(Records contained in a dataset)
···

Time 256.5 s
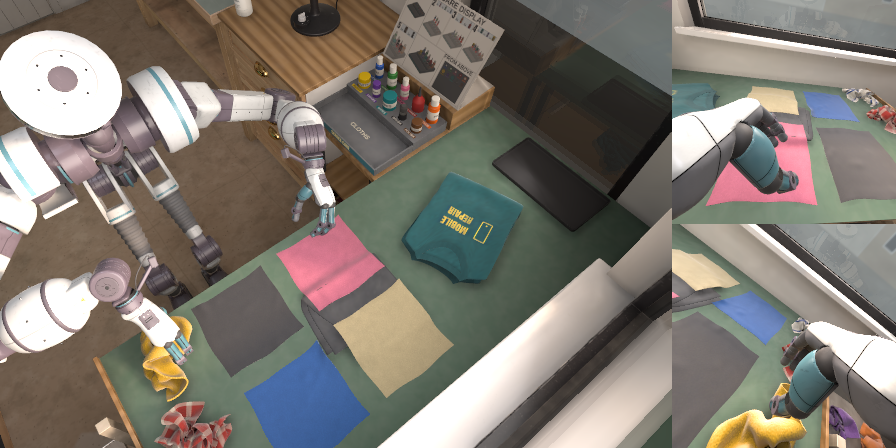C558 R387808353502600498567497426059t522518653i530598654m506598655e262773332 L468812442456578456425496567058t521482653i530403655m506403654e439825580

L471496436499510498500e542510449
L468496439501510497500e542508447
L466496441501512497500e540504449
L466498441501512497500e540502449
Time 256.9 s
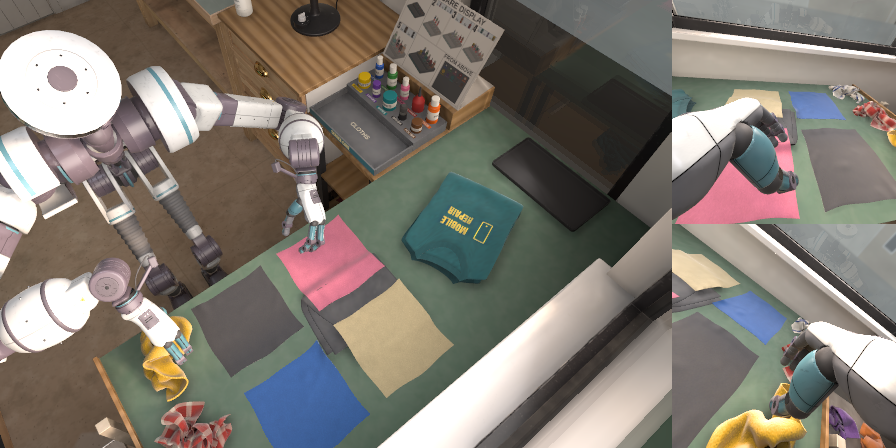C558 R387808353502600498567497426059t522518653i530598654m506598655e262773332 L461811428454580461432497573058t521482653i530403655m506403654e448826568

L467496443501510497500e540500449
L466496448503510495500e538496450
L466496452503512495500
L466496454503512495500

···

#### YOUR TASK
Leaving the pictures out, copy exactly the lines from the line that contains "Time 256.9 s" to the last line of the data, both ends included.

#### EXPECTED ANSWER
Time 256.9 s
C558 R387808353502600498567497426059t522518653i530598654m506598655e262773332 L461811428454580461432497573058t521482653i530403655m506403654e448826568

L467496443501510497500e540500449
L466496448503510495500e538496450
L466496452503512495500
L466496454503512495500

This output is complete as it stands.